During her testimony, Yu outlined the Chinese Communist Party’s (CCP’s) strategies of “military-civil fusion” and the United Front system—a network used to advance the Chinese regime’s political influence and to ensure civilian assets can be mobilized for military purposes when required.

She said that in today’s China, there is no longer a clear separation between private enterprise and the military. The CCP’s objective, she said, is to ensure that industrial and infrastructure resources can be repurposed for defense whenever necessary.

Meanwhile, the United Front serves as the Party’s weapon to infiltrate, influence, and weaken democratic societies from within, advancing Beijing’s global ambitions, Yu said.

She said that the CCP’s Central Integrated Military and Civilian Development Commission, which is part of the Central Committee, has decision-making responsibility to coordinate civil-military development. In 2017, the Commission defined the role of logistics in its national strategy: “Modern logistics is military-civil fusion logistics.” This means that overseas warehouses, ports, and factories owned or controlled by Chinese companies could be quickly incorporated into a wartime logistics network if required by Beijing.

Yu further explained that the CCP operates under the guiding principle that assets are “not to be owned, but to be used.” In other words, the Party does not need to legally own assets; it only needs access to and influence over them. This makes it difficult to trace the background of CCP-linked entities.

She said the Chinese military applies this approach particularly in the logistics sector.

As an example, Yu said that a local company, Tian An Express, is a subsidiary of SF Express, which has ties to Beijing’s United Front system.

Yu cited SF Express and other Chinese logistics firms linked to the United Front Work Department, which she said have been expanding their influence across the United States, including in Madison, Wisconsin. Tian An Express, she said, is a joint service provider for SF Express and United Front-linked logistics networks.
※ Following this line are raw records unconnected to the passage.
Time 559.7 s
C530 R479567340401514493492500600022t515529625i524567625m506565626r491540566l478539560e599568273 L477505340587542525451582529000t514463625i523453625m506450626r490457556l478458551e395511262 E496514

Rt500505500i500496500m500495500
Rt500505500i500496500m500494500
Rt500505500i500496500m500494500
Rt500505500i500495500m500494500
Yu also said that several Chinese-owned industrial and agricultural properties in Wisconsin have ties to United Front-related funding. Many of these facilities are located at strategic transportation and waterway nodes, she said, and some companies used their U.S. procurement capabilities during the COVID-19 pandemic to source emergency medical materials and ship them back to China.

“These companies collaborate with their base in China and deliver these materials inside China using their fleets,” she said.

“This shows exactly how the Chinese Communist Party’s military-civil fusion strategy functions in practice—a company that appears private abroad can be instantly repurposed for Party-directed logistics when necessary. If this network can be activated once, it can be activated again.”

The Epoch Times contacted Tian An Express by phone to seek comment, but the person who answered hung up before the reporter could finish her question.

20-Plus Subsidiaries in US

In her May 9 report in the Jamestown Foundation’s China Brief, Yu wrote that SF Express operates through more than 20 U.S. subsidiaries and partners with WorldCPS, another major Chinese logistics company connected to the United Front system. Together, she wrote, they have been building infrastructure capable of dual-use under China’s military-civil fusion strategy.

Her report also noted that since the launch of China’s military-civil fusion logistics system in 2016, SF Express has signed several logistics cooperation agreements with the Central Military Commission (CMC) and the PLA. One of these partnerships was with the CMC Logistics Support Department’s Transport and Delivery Bureau to establish an air cargo route between Chengdu, Sichuan Province, and Lhasa, Tibet.

SF Express also signed a five-year “Air Force Logistics and Military-Civil Fusion Strategic Cooperation Agreement” with the PLA Air Force Logistics Department, covering transportation, warehousing, procurement, information integration, research and innovation, capacity building, military support services, and related infrastructure.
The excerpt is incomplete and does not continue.